Acho que faz falta um diálogo verdadeiro entre esses dois mundos, embora seja difícil porque são posições demasiadamente antagônicas. Faz falta um diálogo real, discussões profundas, crítica e autocrítica. E sobretudo a autocrítica, talvez, que é muito saudável. Estamos diariamente dando opiniões, construímos um personagem sólido, que não duvida, que não se equivoca, defendemos esse personagem, porque o mundo nos chama a nos defender. Mas deveríamos nos perguntar se realmente acreditamos no personagem que construímos e defendemos. Devemos nos perguntar permanentemente quem somos, atender aos vários egos que temos internamente.

Acho que existe uma falta de humildade e de solidariedade e principalmente de autocrítica. E acho que a literatura serve para isso. A literatura lida e escrita.

Seus personagens lembram do passado de forma distinta. Aliás, com o passar dos anos, a tentativa de se definir uma versão verdadeira do passado torna-se cada vez mais difícil. O quanto isso é maléfico para a história?

A história se constrói nesse diálogo, mas existem perguntas objetivas, por exemplo: as ditaduras latino-americanas violaram sistematicamente os direitos humanos. Quem duvida disso? Quem pode contestar? É uma realidade histórica e, no entanto, surge algum idiota no Twitter e contesta e justifica. Porque esse é o objetivo, provocar. Foi o que Donald Trump entendeu muito bem. A ideia era dizer barbaridades, ser “valente”, sair nos jornais a qualquer preço.

O livro mostra traumas sofridos por vítimas da ditadura, como o professor que teme o barulho de tiros de revólver. A revelação de dores como essa são mais comuns atualmente ou tais dores ainda são sufocadas por aqueles que querem se esquecer do passado?
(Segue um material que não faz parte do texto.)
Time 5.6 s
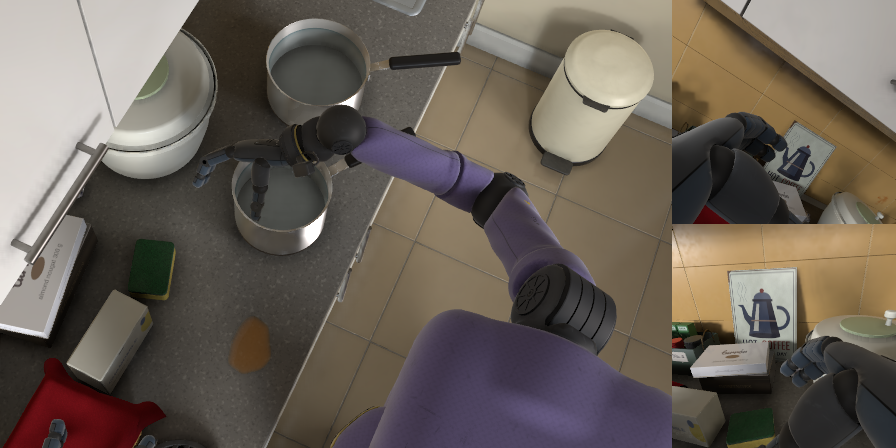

São mais comuns, naturalmente, ainda bem. Em 2013, 40 anos depois do golpe de Estado, houve novos testemunhos de pessoas que sempre guardaram silêncio.

E esse silêncio tinha uma explicação, especialmente por parte de pessoas que foram torturadas “pouco”. Elas próprias afirmavam: “Fui torturado, mas pouco”. Imagine como isso é horrível. Elas sentiam não ter direito de ocupar o lugar de vítimas, embora tenham sido vítimas, porque viram pessoas que sofreram mais. Acho que no Chile, atualmente, especialmente a partir das revoltas, há muita gente disposta a falar, a narrar, a contar as histórias.

FORMAS DE VOLTAR PARA CASA

Autor: Alejandro Zambra

Tradução: José Geraldo Couto

Editora: Tusquets (160 págs., R$ 44,90)

As informações são do jornal O Estado de S. Paulo.